Walter Engler se voit forcé d'expliquer sa situation et de demander de l'aide à un ami fiduciaire: «J'ai eu tellement honte. Je ne savais plus quoi faire. Ma rente AVS ne me suffit pas financièrement.»
Des lourdes conséquences financières
L'administrateur fiduciaire insiste pour déposer une plainte pénale contre inconnu. Il n'est toutefois pas certain que le ministère public thurgovien compétent ouvre une procédure. Et même dans ce cas, il y a peu de chances que Walter Engler revoit un jour la couleur de son argent. Face à des escrocs financiers audacieux qui agissent à l'échelle internationale sur le web, la justice est généralement dépassée.
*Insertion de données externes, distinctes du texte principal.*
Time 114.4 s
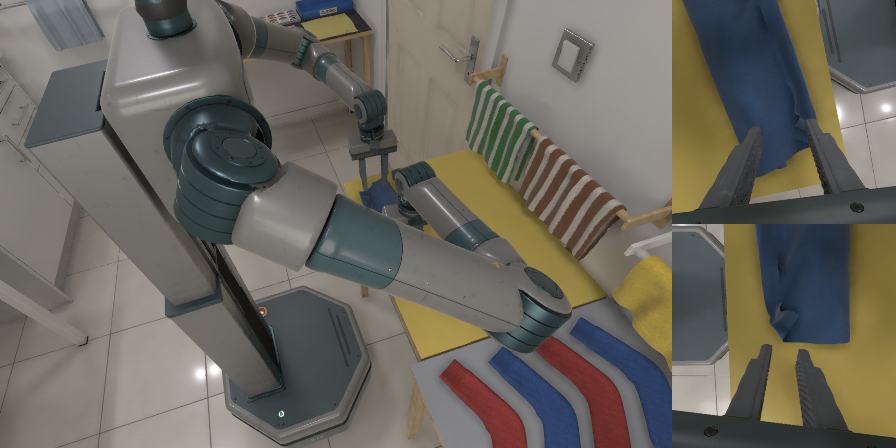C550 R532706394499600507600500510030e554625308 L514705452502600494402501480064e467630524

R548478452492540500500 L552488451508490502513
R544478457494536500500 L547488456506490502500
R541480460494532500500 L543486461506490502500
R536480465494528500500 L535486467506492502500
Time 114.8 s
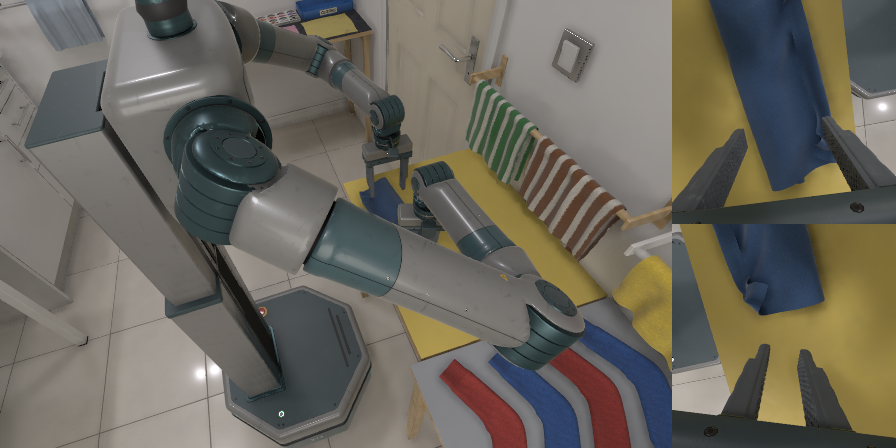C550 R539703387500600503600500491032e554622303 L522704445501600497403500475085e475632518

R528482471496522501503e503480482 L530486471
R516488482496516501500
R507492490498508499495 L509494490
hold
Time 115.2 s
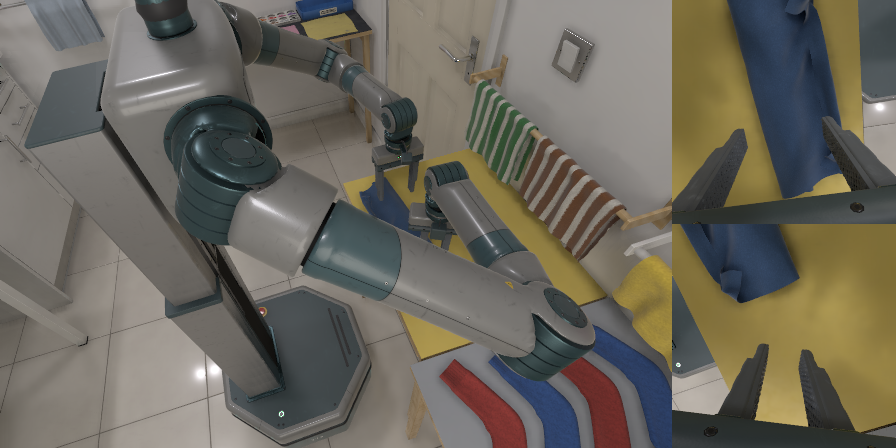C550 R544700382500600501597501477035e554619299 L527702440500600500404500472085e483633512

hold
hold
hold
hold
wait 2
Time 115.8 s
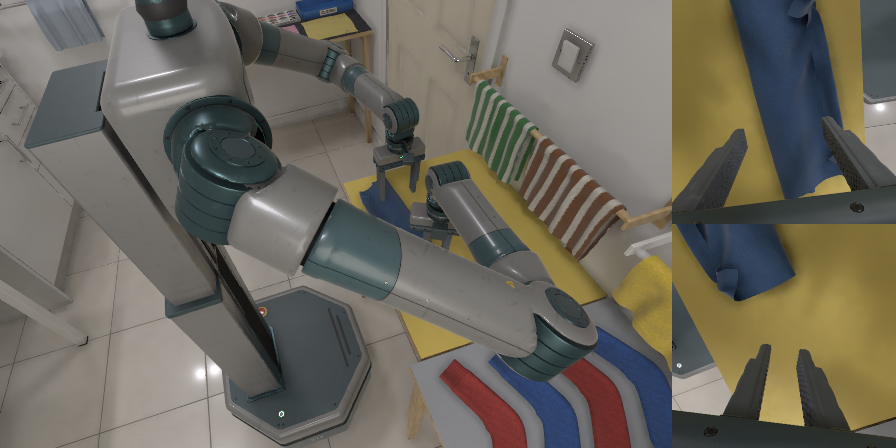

L'aventure de la cryptographie aura coûté cher à Walter Engler. Ses demandes de réduction de primes auprès de la caisse maladie et de prestations complémentaires sont rejetées.
Dans sa décision contre l'opposition de Walter Engler, la caisse de compensation cantonale part du principe qu'il a renoncé à près de 320'000 francs et continue de les lui imputer comme fortune nette. Motif: il a fait preuve d'une négligence grave. Car les investissements dans les cryptomonnaies sont très risqués. La caisse cite le jugement du Tribunal fédéral concernant un cas similaire, selon lequel «aucune personne raisonnable n'aurait effectué un tel placement».
L'année dernière, le Thurgovien n'a pu joindre les deux bouts que grâce au soutien de sa sœur et de l'agent fiduciaire. Il a vendu sa voiture, a renoncé à ses vacances, aux repas au restaurant, à son abonnement de fitness. Il ne peut plus rien se permettre. Il ne sait pas encore s'il pourra prolonger son abonnement demi-tarif CFF: «Quand je suis avec des gens, je dois jouer la comédie. Ça fait mal.»
Le secrétaire fiscal fait preuve de clémence
Récemment, il s'est rendu au service social de sa commune. On lui a dit que son loyer de 1150 francs était trop élevé. «Mais si je prends un appartement moins cher, je tomberai, avec ma rente AVS, en dessous du seuil où il y a encore des aides possibles», dit-il. Il sait qu'il doit désormais se serrer la ceinture.
A l'origine, il aurait également dû payer des impôts sur la fortune pour ses bitcoins fictifs. Mais le secrétaire aux impôts de la commune s'est montré compréhensif et a corrigé la facture. Il y aurait malheureusement d'autres cas comme le sien, avec des pertes encore plus élevées. Pour Walter Engler, ce n'est toutefois pas un lot consolation.